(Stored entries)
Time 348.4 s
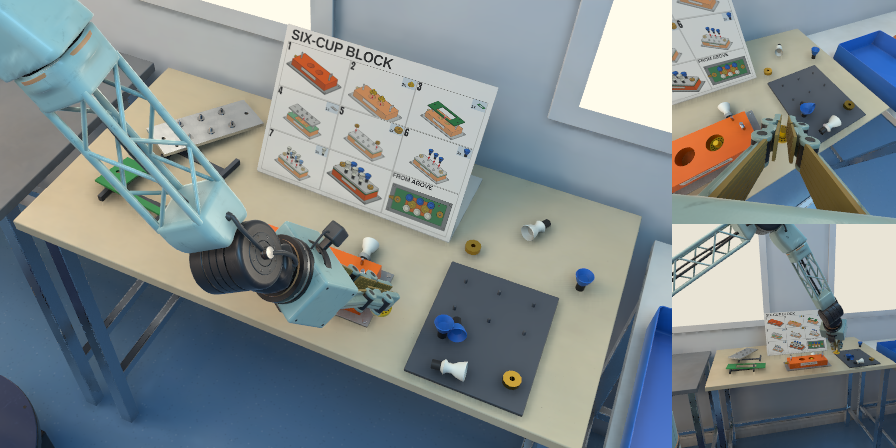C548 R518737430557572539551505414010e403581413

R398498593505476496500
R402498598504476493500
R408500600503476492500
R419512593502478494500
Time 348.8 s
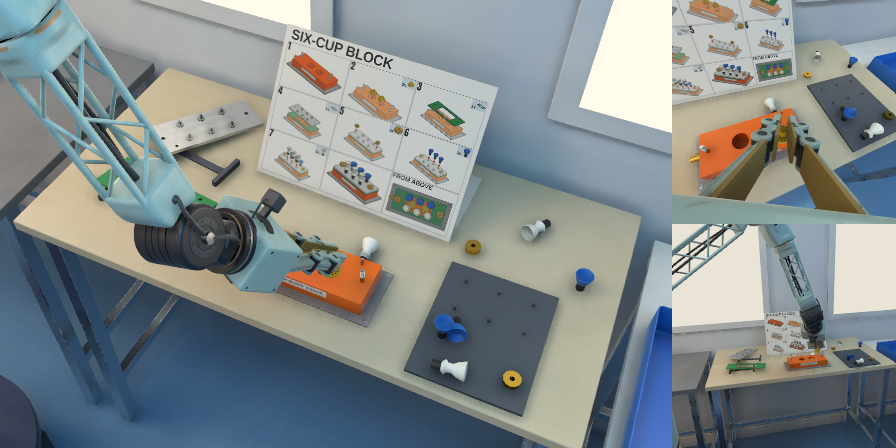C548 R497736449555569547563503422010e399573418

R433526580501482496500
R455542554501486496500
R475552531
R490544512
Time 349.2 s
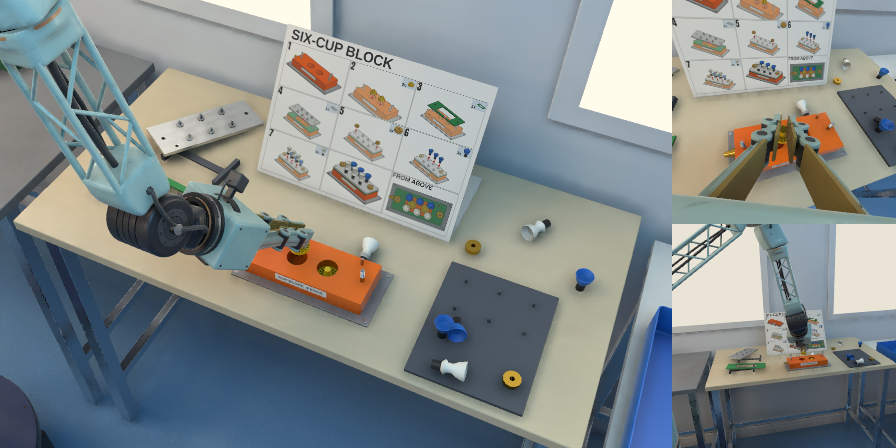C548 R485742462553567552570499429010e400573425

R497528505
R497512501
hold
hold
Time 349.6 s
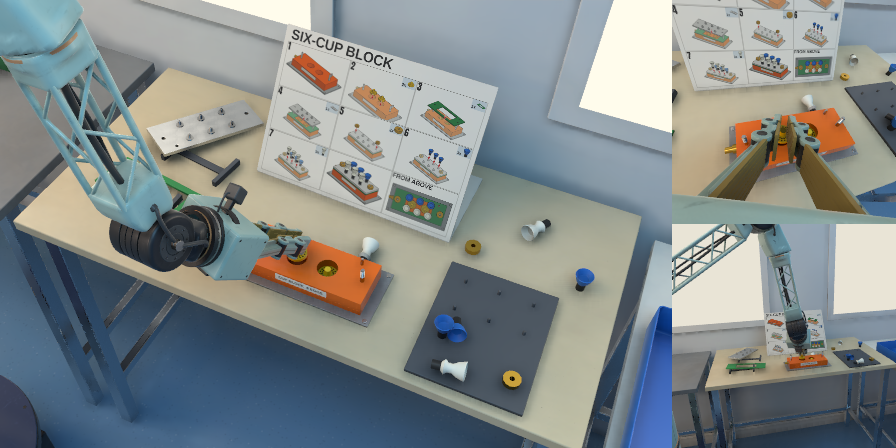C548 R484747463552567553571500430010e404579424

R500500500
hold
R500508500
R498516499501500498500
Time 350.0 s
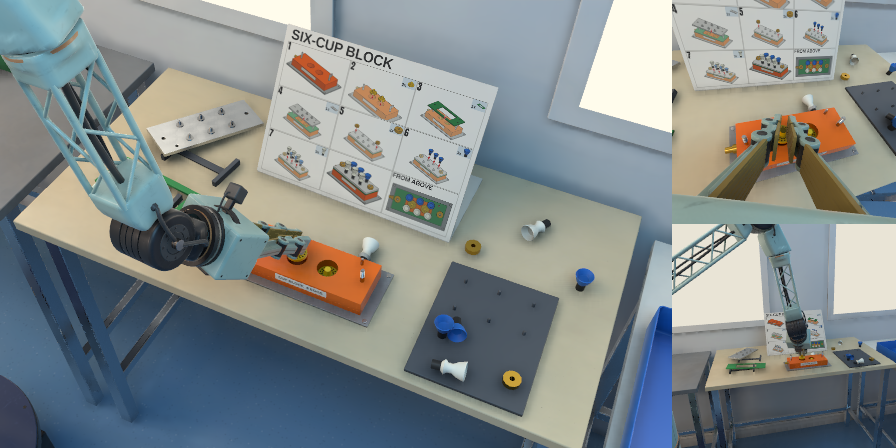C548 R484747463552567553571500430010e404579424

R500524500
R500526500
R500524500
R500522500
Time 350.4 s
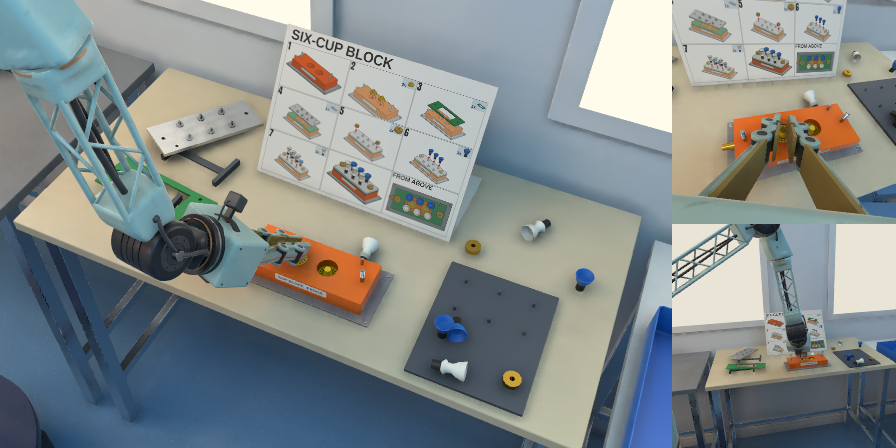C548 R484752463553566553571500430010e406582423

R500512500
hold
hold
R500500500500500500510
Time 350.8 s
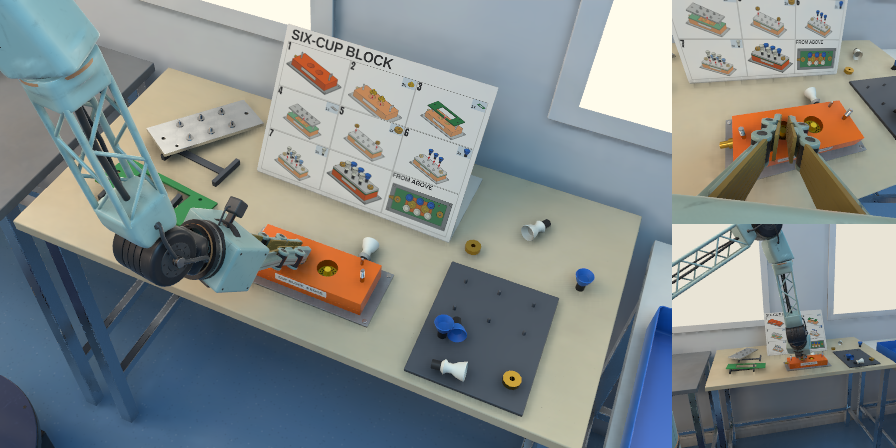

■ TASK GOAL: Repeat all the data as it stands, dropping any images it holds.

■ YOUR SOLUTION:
Time 348.4 s
C548 R518737430557572539551505414010e403581413

R398498593505476496500
R402498598504476493500
R408500600503476492500
R419512593502478494500
Time 348.8 s
C548 R497736449555569547563503422010e399573418

R433526580501482496500
R455542554501486496500
R475552531
R490544512
Time 349.2 s
C548 R485742462553567552570499429010e400573425

R497528505
R497512501
hold
hold
Time 349.6 s
C548 R484747463552567553571500430010e404579424

R500500500
hold
R500508500
R498516499501500498500
Time 350.0 s
C548 R484747463552567553571500430010e404579424

R500524500
R500526500
R500524500
R500522500
Time 350.4 s
C548 R484752463553566553571500430010e406582423

R500512500
hold
hold
R500500500500500500510
Time 350.8 s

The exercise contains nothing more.